The Republic has limited access to renewable energy resources, so importing clean electricity generated elsewhere can help.
In 2024, Singapore
raised its low-carbon electricity import target from 4 gigawatts (GW) to 6GW by 2035. This is expected to make up around a third of the country's energy needs by 2035.
Dr Tan said there is a possibility to increase the target beyond this, depending on partnerships.
The Asean power grid – which will allow countries to share renewable energy resources – is also gaining traction, with a growing number of bilateral discussions on the issue.
For example, Singapore and Indonesia in June
inked three key agreements to strengthen cooperation in clean energy and sustainable development, including agreements on cross-border electricity trade.
A regional grid is a win-win for countries importing and exporting renewable energy, Dr Tan noted.
It will not only help Asean achieve its net-zero ambitions earlier, he said, but also bring about economic growth to the countries. 'Given the vast amount of potential that is within Asean itself, you could unlock significant economic opportunities,' he added.
A
US-Singapore study on energy connectivity in South-east Asia had assessed that building the Asean power grid can generate US$2 billion (S$2.6 billion) annually in research and development, and create as many as 9,000 jobs a year.
Asked if the breakdown of multilateralism around the world helped to focus attention on the importance of the regional grid, Dr Tan said: 'I think that in a way, we've all been encouraged as a result of all of the recent developments.'
He added: 'I don't think there's any one major particular push. It's a whole series of nudges. I think the tariffs could also be one of those reminders to encourage all of us to come together and work even more closely as one united Asean.'
Dr Tan said the other pathways that Singapore is exploring – such as the use of carbon capture technologies, the potential of hydrogen as a clean fuel, or tapping nuclear energy – are 'still some distance away'.
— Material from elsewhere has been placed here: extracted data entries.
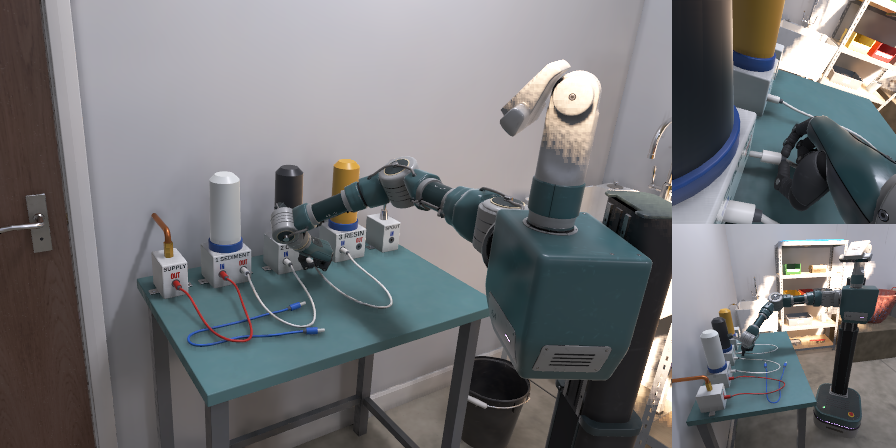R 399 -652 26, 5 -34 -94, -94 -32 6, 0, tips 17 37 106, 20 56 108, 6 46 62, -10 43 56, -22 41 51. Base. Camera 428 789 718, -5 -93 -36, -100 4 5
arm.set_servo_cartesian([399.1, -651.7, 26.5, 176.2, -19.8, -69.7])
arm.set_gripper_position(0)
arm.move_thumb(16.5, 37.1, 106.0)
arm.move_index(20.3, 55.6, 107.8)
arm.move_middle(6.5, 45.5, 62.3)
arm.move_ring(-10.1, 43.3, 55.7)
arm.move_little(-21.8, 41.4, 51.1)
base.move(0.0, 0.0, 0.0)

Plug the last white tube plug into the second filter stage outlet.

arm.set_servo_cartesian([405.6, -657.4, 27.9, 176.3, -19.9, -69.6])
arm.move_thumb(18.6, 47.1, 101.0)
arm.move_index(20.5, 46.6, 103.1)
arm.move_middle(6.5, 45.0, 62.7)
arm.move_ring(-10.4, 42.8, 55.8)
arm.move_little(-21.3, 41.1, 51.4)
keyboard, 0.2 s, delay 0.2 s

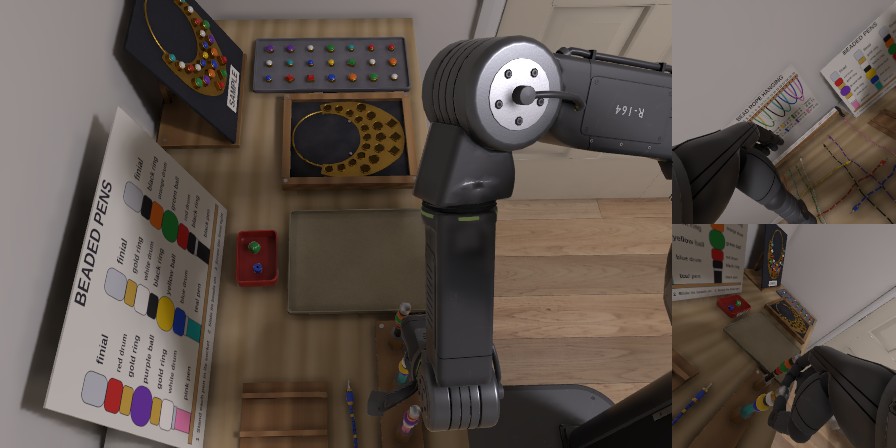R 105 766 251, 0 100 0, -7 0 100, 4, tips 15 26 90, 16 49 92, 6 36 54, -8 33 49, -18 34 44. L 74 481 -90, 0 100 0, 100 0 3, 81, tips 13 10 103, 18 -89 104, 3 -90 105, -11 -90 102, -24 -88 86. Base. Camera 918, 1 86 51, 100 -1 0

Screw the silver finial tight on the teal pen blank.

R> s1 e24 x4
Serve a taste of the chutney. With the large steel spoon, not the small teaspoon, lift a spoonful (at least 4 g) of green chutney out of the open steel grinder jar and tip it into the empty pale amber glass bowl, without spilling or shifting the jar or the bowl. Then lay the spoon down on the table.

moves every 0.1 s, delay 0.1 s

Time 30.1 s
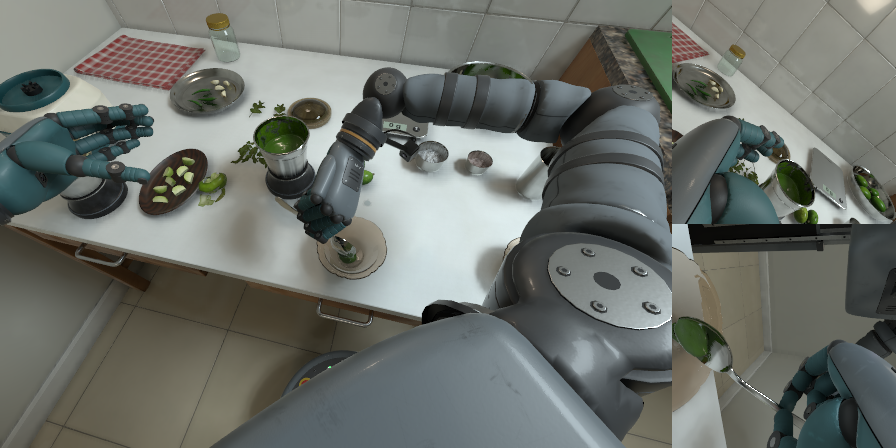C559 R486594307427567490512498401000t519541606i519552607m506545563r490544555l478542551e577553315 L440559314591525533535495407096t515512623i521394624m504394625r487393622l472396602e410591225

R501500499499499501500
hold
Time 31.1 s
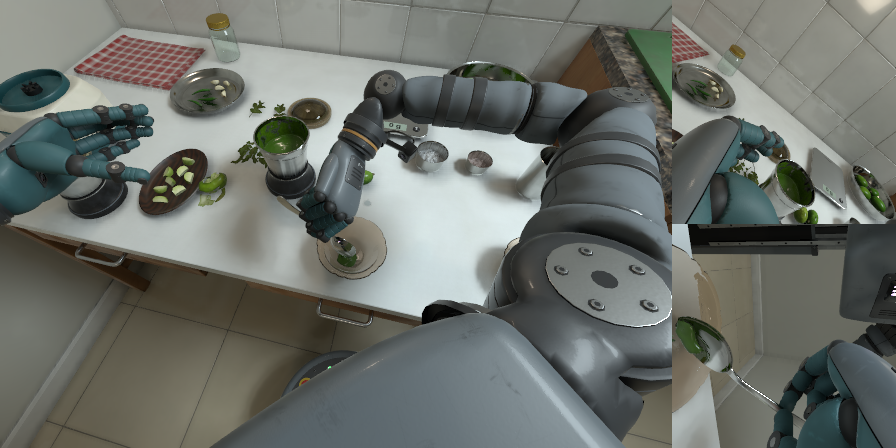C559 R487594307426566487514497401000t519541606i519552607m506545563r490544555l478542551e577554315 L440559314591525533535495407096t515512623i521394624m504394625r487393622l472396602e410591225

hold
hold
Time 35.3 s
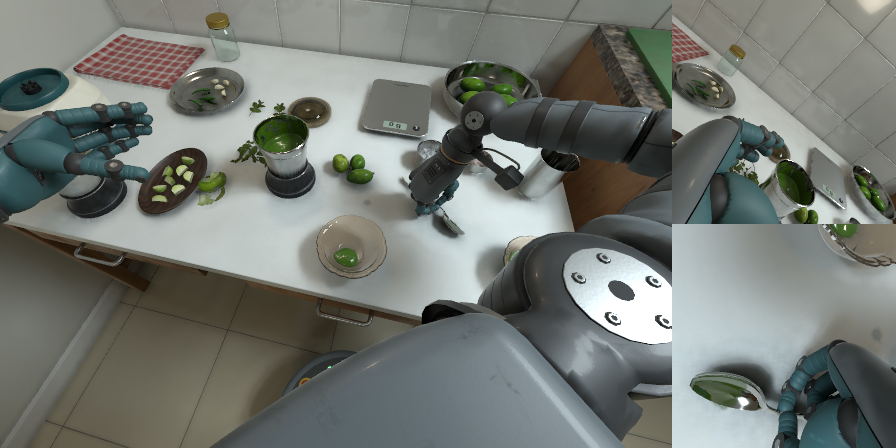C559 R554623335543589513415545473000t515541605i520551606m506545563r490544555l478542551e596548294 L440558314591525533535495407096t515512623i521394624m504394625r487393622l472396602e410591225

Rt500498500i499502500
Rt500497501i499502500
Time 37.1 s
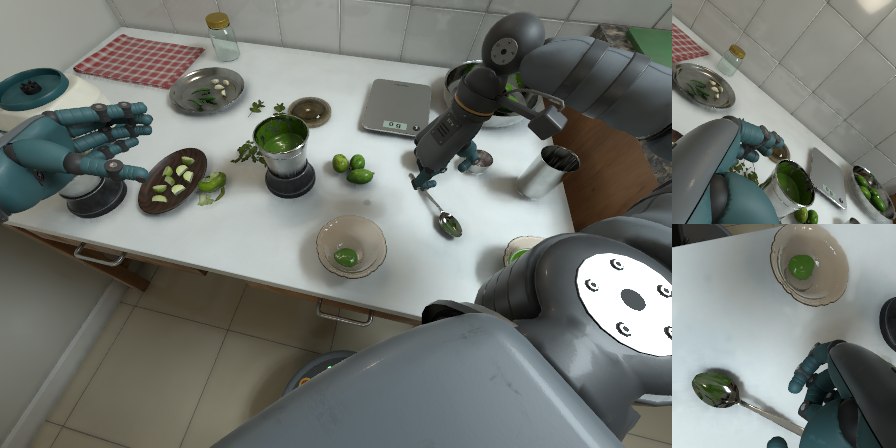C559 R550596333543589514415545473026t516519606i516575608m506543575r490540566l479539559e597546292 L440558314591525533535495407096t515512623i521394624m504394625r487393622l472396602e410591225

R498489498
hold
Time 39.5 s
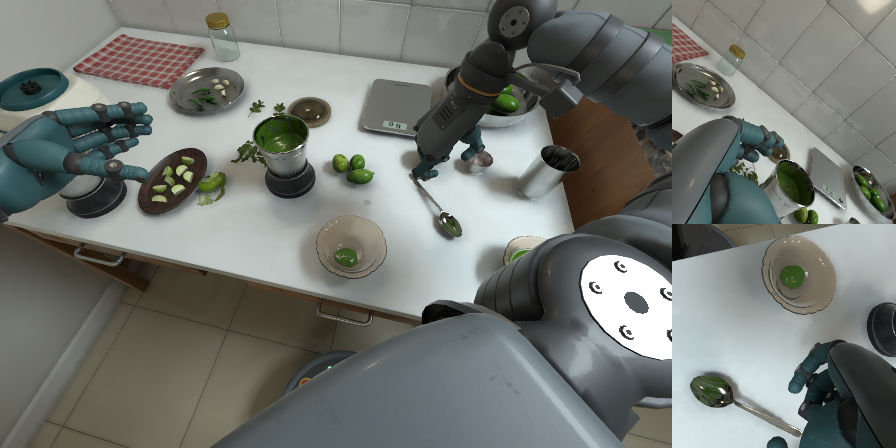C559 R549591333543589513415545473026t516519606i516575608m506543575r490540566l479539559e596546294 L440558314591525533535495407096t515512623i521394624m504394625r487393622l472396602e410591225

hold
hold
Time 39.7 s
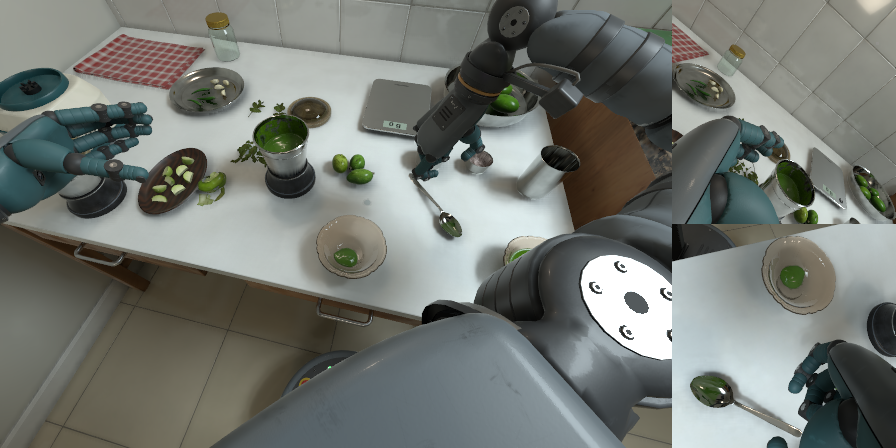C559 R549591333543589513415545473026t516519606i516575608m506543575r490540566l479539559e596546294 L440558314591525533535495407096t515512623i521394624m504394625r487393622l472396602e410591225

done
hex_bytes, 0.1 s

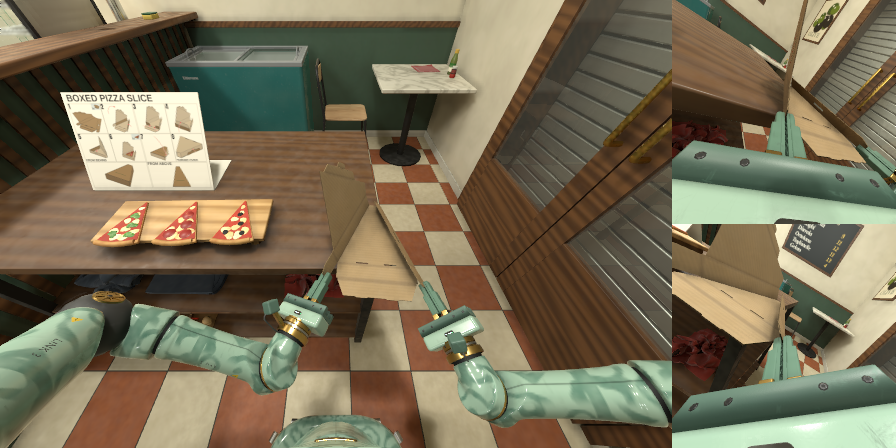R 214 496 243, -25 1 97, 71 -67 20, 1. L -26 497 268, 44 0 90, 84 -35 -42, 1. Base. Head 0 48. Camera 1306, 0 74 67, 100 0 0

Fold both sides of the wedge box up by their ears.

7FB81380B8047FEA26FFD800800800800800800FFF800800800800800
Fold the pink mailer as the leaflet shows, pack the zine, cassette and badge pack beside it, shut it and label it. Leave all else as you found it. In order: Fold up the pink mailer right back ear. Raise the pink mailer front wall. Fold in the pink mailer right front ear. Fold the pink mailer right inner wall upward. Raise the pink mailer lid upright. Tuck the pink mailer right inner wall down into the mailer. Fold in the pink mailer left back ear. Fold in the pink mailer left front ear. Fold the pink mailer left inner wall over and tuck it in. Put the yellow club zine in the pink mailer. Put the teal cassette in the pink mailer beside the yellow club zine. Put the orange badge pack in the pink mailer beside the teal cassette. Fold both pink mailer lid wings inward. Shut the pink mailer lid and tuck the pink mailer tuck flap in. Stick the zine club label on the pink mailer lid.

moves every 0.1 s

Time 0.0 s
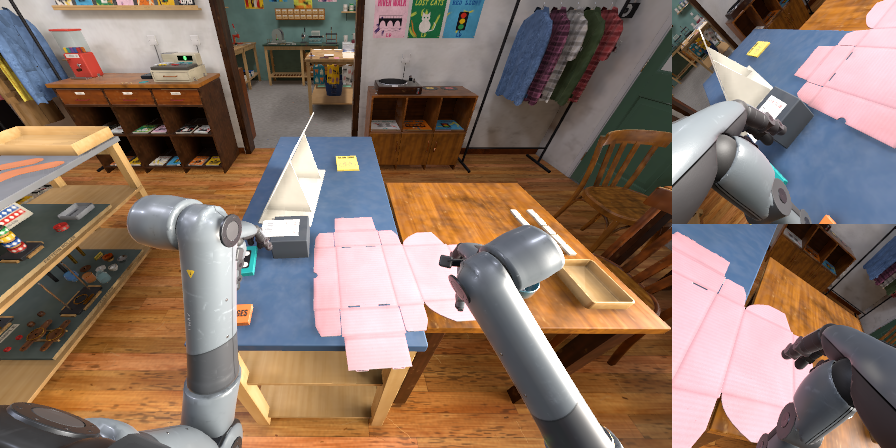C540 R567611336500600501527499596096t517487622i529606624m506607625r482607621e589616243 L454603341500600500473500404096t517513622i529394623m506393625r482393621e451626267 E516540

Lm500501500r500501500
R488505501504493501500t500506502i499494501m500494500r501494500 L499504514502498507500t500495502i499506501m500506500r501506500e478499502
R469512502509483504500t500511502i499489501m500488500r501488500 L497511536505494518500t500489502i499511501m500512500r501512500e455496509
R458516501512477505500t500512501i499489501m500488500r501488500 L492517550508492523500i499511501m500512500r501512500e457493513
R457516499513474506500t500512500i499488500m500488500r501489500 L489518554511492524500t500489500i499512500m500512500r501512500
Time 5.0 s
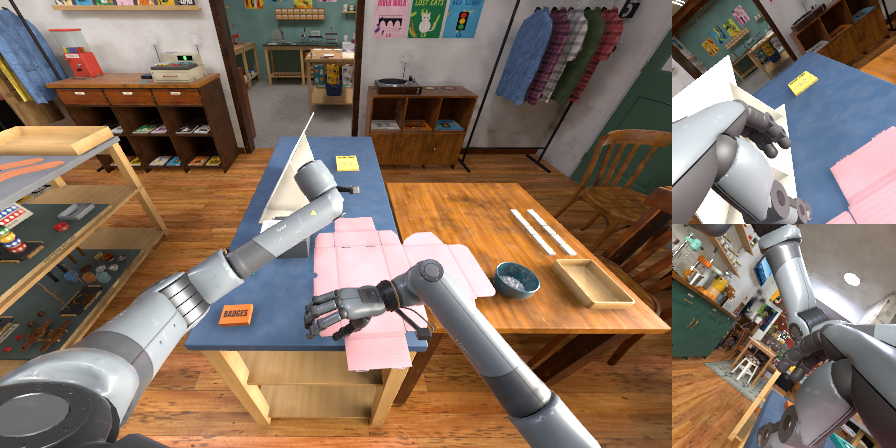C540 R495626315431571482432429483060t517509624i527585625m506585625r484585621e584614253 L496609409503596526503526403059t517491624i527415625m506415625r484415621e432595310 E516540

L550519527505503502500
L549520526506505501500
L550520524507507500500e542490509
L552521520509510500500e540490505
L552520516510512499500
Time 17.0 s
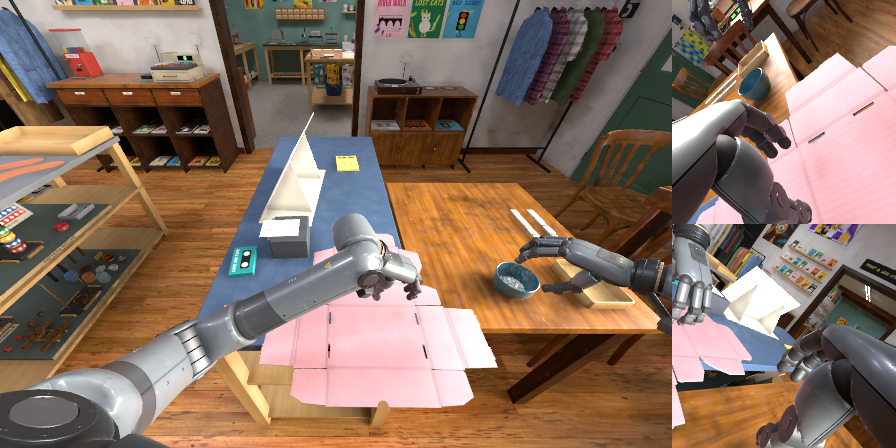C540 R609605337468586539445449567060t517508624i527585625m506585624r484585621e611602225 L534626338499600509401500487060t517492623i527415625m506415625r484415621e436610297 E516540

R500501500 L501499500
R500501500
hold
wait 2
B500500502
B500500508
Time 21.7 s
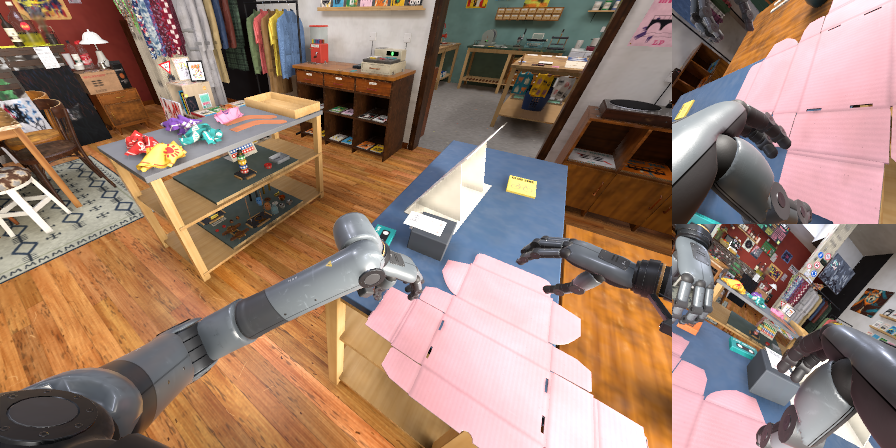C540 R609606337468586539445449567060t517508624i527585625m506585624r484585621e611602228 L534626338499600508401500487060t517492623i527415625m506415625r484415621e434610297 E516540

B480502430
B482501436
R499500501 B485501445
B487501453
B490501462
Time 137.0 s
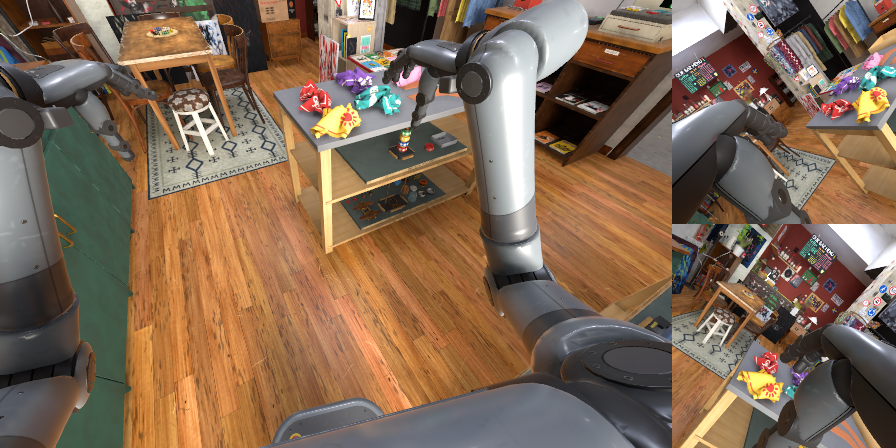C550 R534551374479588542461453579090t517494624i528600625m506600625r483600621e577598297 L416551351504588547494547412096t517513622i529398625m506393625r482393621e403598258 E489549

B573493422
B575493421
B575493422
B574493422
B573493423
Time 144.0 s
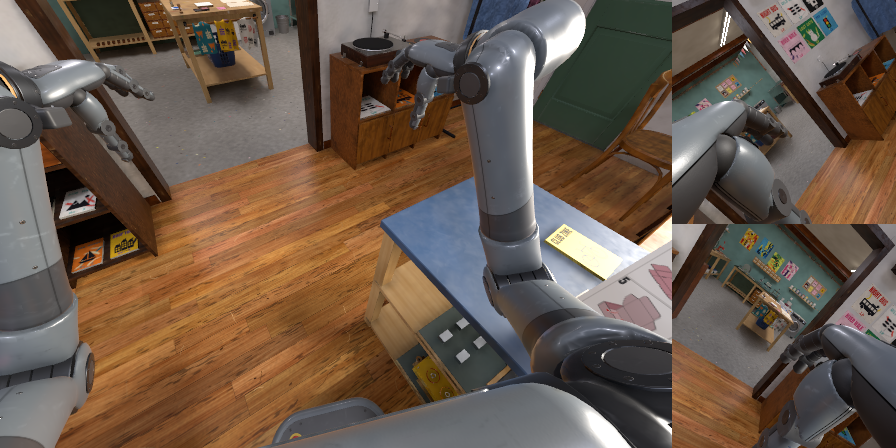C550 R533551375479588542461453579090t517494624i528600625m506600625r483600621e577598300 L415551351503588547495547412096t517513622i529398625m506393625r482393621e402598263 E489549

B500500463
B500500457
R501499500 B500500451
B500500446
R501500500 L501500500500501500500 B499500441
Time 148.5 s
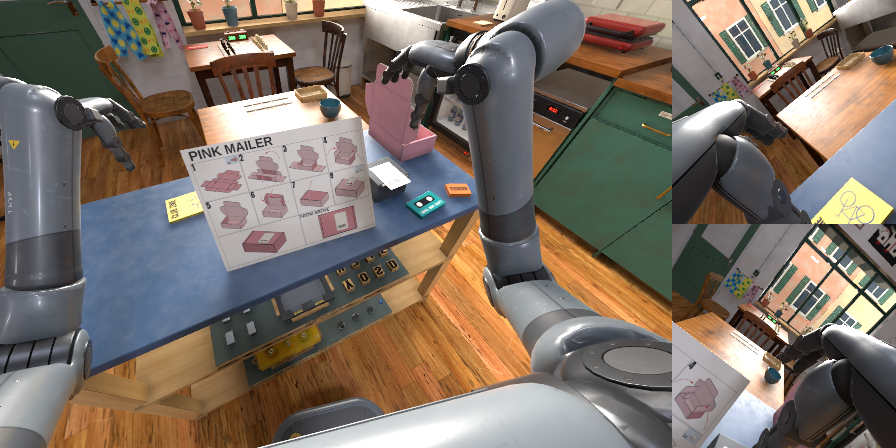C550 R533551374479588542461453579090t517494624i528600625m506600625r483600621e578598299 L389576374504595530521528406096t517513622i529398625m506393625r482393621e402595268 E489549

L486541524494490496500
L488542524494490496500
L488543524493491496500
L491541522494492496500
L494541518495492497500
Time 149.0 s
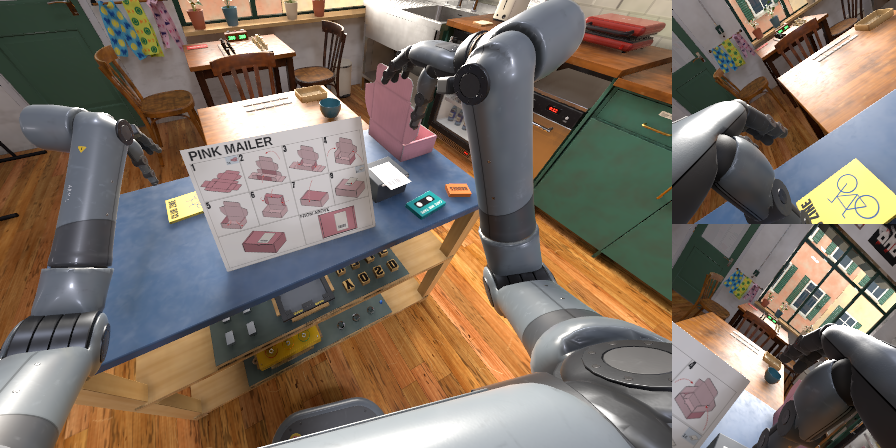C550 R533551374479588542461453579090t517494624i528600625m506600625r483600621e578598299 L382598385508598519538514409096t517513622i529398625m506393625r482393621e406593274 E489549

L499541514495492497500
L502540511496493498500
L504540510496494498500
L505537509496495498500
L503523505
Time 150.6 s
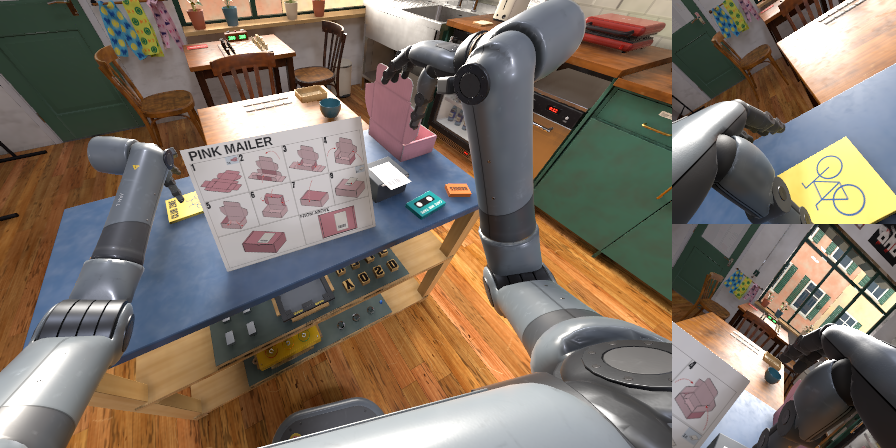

'So I think in the foreseeable next five years, you will see a lot of work on renewable energy imports, and at the same time, still natural gas, and how to decarbonise natural gas.'
The importance of partnerships
Calling his new portfolio a 'redesignation' since he had also overseen energy issues as Second Minister for Trade and Industry, Dr Tan said the new title will help him up the ante in international partnerships.
'It allows a more seamless coordination across the different government agencies within Singapore and also at the same time, when we negotiate internationally,' he said, noting that many countries have dedicated energy ministers.
Dr Tan said that while progress on the Asean grid has been made, challenges remain. These include logistical issues like the need to upgrade existing infrastructure to transfer energy.
This is where Singapore could step in to provide investments, such as initial funding to crowd in more capital for cross-border energy projects.
For example, the Government has appointed Singapore Energy Interconnections, a newly incorporated government-linked company, to specialise in developing cross-border power infrastructure.
Singapore's
$10 billion Future Energy Fund – set up to catalyse investments in clean energy technology that may involve high upfront costs and significant commercial, technological and geopolitical risks – could also provide initial funding.
But to attract other sources of capital, such as from the private sector, government-to-government frameworks will be needed to give investors greater certainty, said Dr Tan.
That would improve the 'bankability' of such projects, he said. 'I think it will attract significant investments, both from public capital, private capital, and even longer-term philanthropic capital.'
Going forward, Dr Tan said natural gas will likely remain a core pillar in Singapore's energy mix.
But its share will change depending on the development of technologies.
'A good position for Singapore is that by the mid-2040s, natural gas will be around just slightly below 50 per cent of our mix,' he said.